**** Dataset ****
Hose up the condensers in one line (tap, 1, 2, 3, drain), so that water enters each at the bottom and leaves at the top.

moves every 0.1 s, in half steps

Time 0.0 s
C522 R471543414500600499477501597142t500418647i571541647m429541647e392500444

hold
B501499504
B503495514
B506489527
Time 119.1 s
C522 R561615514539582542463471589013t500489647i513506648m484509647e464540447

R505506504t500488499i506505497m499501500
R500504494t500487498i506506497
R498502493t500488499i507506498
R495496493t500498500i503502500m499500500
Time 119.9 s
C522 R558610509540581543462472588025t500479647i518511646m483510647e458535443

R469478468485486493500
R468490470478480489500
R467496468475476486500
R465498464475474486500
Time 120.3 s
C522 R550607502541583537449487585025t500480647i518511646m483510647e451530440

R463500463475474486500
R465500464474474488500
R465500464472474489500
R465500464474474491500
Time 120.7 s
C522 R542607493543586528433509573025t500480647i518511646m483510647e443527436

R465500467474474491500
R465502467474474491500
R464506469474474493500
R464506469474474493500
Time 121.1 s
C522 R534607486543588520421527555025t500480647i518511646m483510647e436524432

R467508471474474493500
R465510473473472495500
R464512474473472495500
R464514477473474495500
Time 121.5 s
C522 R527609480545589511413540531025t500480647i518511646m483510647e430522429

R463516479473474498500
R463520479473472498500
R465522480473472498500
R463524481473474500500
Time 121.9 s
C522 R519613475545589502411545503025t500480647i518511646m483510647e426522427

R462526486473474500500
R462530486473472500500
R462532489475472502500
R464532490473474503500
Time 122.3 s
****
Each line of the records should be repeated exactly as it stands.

Hose up the condensers in one line (tap, 1, 2, 3, drain), so that water enters each at the bottom and leaves at the top.

moves every 0.1 s, in half steps

Time 0.0 s
C522 R471543414500600499477501597142t500418647i571541647m429541647e392500444

hold
B501499504
B503495514
B506489527
Time 119.1 s
C522 R561615514539582542463471589013t500489647i513506648m484509647e464540447

R505506504t500488499i506505497m499501500
R500504494t500487498i506506497
R498502493t500488499i507506498
R495496493t500498500i503502500m499500500
Time 119.9 s
C522 R558610509540581543462472588025t500479647i518511646m483510647e458535443

R469478468485486493500
R468490470478480489500
R467496468475476486500
R465498464475474486500
Time 120.3 s
C522 R550607502541583537449487585025t500480647i518511646m483510647e451530440

R463500463475474486500
R465500464474474488500
R465500464472474489500
R465500464474474491500
Time 120.7 s
C522 R542607493543586528433509573025t500480647i518511646m483510647e443527436

R465500467474474491500
R465502467474474491500
R464506469474474493500
R464506469474474493500
Time 121.1 s
C522 R534607486543588520421527555025t500480647i518511646m483510647e436524432

R467508471474474493500
R465510473473472495500
R464512474473472495500
R464514477473474495500
Time 121.5 s
C522 R527609480545589511413540531025t500480647i518511646m483510647e430522429

R463516479473474498500
R463520479473472498500
R465522480473472498500
R463524481473474500500
Time 121.9 s
C522 R519613475545589502411545503025t500480647i518511646m483510647e426522427

R462526486473474500500
R462530486473472500500
R462532489475472502500
R464532490473474503500
Time 122.3 s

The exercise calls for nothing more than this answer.